William Topaz McGonagall.
McGonagall was an actor and a poet, the worst poet in the English language, or indeed in any language.
McGonagall was a weaver in Dundee, when at the age of fifty-two discovered a talent that was to change his life. He wrote ‘The most startling incident in my life was the time I discovered myself to be a poet, which was in the year 1877’. His first poem was An Address to the Rev. George Gilfillan, a work that portrayed all the hallmarks of the McGonagall style. An extract reads as follows:
‘The first time I heard him speak,
‘Twas in the Kinnaird Hall
Lecturing on the Garibaldi movement,
As loud as he could bawl.
My blessing on his noble form,
And on his lofty head,
May all good angels guard him while living,
And hereafter when he’s dead.’
Gilfillan wrote in reply “Shakespeare never wrote anything like this.” The characteristics of the McGonagall style, which never varied, were contrived and outrageous rhymes, inaptness of poetic metaphor and disregard of the trappings of scansion and verse form.
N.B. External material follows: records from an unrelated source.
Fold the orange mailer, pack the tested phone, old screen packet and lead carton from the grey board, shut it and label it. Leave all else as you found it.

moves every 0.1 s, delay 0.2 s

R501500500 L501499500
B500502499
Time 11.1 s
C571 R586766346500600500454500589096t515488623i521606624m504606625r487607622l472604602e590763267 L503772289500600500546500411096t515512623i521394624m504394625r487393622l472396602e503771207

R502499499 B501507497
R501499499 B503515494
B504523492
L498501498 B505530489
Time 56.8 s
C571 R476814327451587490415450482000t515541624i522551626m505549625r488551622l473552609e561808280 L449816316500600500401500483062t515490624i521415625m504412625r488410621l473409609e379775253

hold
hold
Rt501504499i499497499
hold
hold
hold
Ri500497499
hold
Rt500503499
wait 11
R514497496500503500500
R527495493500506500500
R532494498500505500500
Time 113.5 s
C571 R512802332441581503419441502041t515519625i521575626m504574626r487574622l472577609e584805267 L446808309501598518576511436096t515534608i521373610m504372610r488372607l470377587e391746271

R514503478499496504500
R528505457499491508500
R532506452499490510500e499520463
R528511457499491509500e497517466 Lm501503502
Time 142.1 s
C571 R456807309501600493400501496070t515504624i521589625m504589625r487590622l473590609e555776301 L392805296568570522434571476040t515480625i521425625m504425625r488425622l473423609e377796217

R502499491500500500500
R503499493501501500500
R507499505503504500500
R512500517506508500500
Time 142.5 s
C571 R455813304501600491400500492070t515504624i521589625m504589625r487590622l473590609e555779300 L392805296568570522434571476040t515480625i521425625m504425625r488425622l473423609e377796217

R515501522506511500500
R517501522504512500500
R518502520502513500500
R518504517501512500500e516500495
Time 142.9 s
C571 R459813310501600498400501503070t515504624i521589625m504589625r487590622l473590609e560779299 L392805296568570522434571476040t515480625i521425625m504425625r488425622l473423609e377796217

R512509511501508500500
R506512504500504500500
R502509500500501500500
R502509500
McGonagall is particularly famous for his Tay Bridge poems. In 1877, an immense railway bridge was built across the Tay and McGonagall was impelled to write a poem in its honour. The lines follow the poet’s invariable style.
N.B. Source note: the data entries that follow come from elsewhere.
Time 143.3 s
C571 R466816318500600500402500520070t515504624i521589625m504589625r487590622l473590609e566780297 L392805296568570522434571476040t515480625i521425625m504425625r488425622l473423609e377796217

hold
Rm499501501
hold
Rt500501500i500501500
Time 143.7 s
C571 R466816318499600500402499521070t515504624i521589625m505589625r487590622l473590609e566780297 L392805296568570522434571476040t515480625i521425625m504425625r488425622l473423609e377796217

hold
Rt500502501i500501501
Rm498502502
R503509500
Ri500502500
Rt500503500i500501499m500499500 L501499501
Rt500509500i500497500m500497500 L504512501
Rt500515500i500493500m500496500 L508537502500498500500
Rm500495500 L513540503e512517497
‘Beautiful railway bridge of the silvery Tay
That has caused the Emperor of Brazil to leave
His home far away, incognito in his dress,
And view thee ere he pass along en route to Inverness.’
In 1879, the bridge fell down in a storm and McGonagall penned another verse on the disaster.
‘Beautiful railway bridge of the Silv’ry Tay!
Alas! I am very sorry to say
That ninety lives have been taken away
On the last Sabbath day of 1879,
Which will be remember’d for a very long time….
And the cry rang out all round the town,
Good heavens! The Tay Bridge has blown down.’
McGonagall also had a career as an actor but earned little from this occupation. In fact, on some occasions, he was obliged to pay the theatre for the privilege of performing. He was finally dismissed form Mr Giles’ Theatre, Dundee, when, while playing the title role in Macbeth, he thought that the actor playing McDuff was trying to upstage him and so refused to die.
McGonagall’s best-paid piece of work was his Ode to Sunlight Soap, for which he was paid two guineas. The most poignant lines of this verse run:
‘You can use it with great pleasure and ease
Without wasting any elbow grease:
And when washing the most dirty clothes
The sweat won’t be dripping from your nose…
And I tell you once again without any joke
There’s no soap can surpass Sunlight Soap.’
McGonagall was so pleased with the generous commission paid by the manufacturers, that he wrote a verse of thanks ending with the lines:
‘And in conclusion, gentlemen, I thank ye
William McGonagall, Poet, 48 Step Row, Dundee.’
In 1892, after the death of the poet laureate Tennyson, McGonagall walked from his home to Balmoral, hoping to persuade Queen Victoria to appoint him as the next laureate. Unfortunately, Her Majesty was not in residence and McGonagall was obliged to walk home in disappointment.
McGonagall is buried in Greyfriars Kirk, [1 Greyfriars Place, Edinburgh EH1 2QQ], near to Greyfriars Bobby, and not as he wished in Westminster Abbey.